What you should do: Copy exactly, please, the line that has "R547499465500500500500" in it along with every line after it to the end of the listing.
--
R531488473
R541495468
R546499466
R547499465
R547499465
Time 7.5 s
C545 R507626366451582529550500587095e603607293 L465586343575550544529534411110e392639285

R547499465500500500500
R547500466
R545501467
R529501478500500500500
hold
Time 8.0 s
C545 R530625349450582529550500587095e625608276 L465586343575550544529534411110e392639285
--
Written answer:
R547499465500500500500
R547500466
R545501467
R529501478500500500500
hold
Time 8.0 s
C545 R530625349450582529550500587095e625608276 L465586343575550544529534411110e392639285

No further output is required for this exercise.